The badge derives from the MCP initialize handshake’s clientInfo.name. It’s purely informational — there’s no behavior difference; the badge just helps you audit what came from where.

Two flavors of AI-saved memory: the remember tool now accepts kind: 'clip' | 'ai-conversation'. AI clients use clip (the default) when extracting a fact from external content (a doc you shared, a search result, an article). They use ai-conversation when saving a turn or summary of the CURRENT conversation — so you can tell “Claude paraphrased me” from “Claude saw this in a doc I shared”. Both appear in the Sources list; the source ref makes the kind explicit.

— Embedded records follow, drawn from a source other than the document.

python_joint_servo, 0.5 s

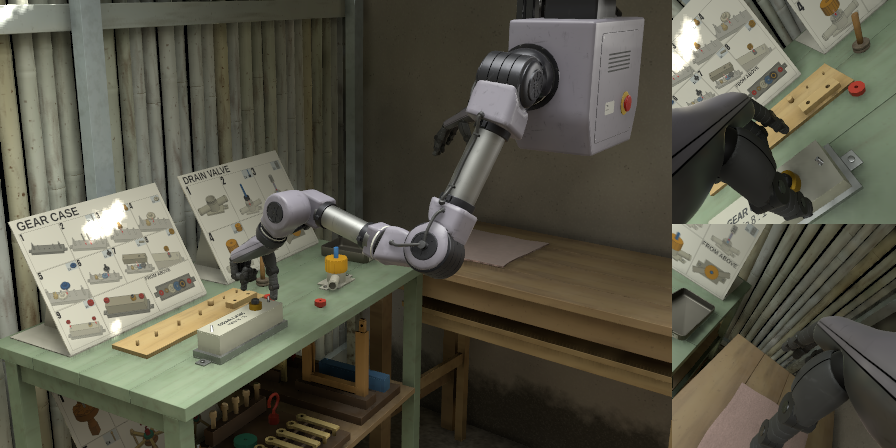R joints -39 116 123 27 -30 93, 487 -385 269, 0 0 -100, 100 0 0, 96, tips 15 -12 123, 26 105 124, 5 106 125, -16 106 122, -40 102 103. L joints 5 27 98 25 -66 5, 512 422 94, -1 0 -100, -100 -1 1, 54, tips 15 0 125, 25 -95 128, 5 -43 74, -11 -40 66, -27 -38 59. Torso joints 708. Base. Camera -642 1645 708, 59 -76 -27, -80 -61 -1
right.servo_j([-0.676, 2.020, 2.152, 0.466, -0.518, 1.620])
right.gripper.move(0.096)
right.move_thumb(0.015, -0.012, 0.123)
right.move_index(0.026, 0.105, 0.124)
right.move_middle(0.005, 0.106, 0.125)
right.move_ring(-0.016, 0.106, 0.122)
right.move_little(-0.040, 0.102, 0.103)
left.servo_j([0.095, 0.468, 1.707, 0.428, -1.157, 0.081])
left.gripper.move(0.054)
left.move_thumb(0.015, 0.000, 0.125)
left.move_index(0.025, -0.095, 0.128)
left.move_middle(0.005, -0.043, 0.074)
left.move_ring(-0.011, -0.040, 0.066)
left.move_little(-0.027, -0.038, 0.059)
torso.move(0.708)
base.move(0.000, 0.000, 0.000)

Correction attribution: when an AI client applies a correction via the apply MCP tool (after you approved a correct proposal), the op-log records correctedBy: <client name> on every node edit/supersede/delete. The Activity view surfaces this for full audit.

Auto-relink: how new memories connect to old ones

After every ingest, Graphnosis runs a quick auto-relink pass over the affected engram. It compares the entities mentioned in the newly-added nodes (people, places, projects, concepts) against the entities in every existing node and creates “related-to” edges wherever there’s meaningful overlap.

This is why you’ll see lines like this in the dev terminal during normal use:

[host] auto-relink wove 44 edges across 373 active nodes in personal

That’s Graphnosis discovering, on its own, that a new note you just dropped in has 44 cross-references to memories you already had. Without this pass, each new file would be an island; with it, your engram graph genuinely gets denser the more you put in.

The pass is throttled and capped (autoRelinkMaxNodes in Settings, default 5,000 active nodes) so it stays fast even as graphs grow. For very large engrams that exceed the cap, you’ll see auto-relink skipped: active node count > maxNodes — recall and search still work; only the cross-doc edge creation is paused.

Content caching: why it matters for recovery

When you ingest a file, the raw bytes are also cached in your Cortex (encrypted, in content/) — by default for any source up to 512MB. This is the difference between:

Cache hit: if you later move/delete the original file, or the .gai file is somehow damaged, you can rebuild from cache without ever touching the original source again. Fast, automatic, no user action beyond clicking “Recover” in the app.
Cache miss (e.g. you raised the cap, or disabled caching): recovery only works if the original file is still at the exact path you ingested it from. If it’s moved, the source shows up as file-missing in the Recovery panel.

You can change the cache mode and per-source size limit in Settings → Content Cache if you want to trade disk space for recovery flexibility. The default (all mode, 512MB cap) covers most practical sources including large reference manuals.

There is no hard file size limit, but files over ~50 MB of raw text may take several minutes to ingest.

Reingest and update

If a file you’ve ingested has changed, you can reingest it from the Source detail view. The old chunks are replaced with fresh ones from the updated content. The Source’s updated_at timestamp is updated accordingly.

Removing a source

Open the Source in the Graphnosis window and click Remove. This deletes all associated chunks and embeddings from the Cortex. The original file on disk is not touched.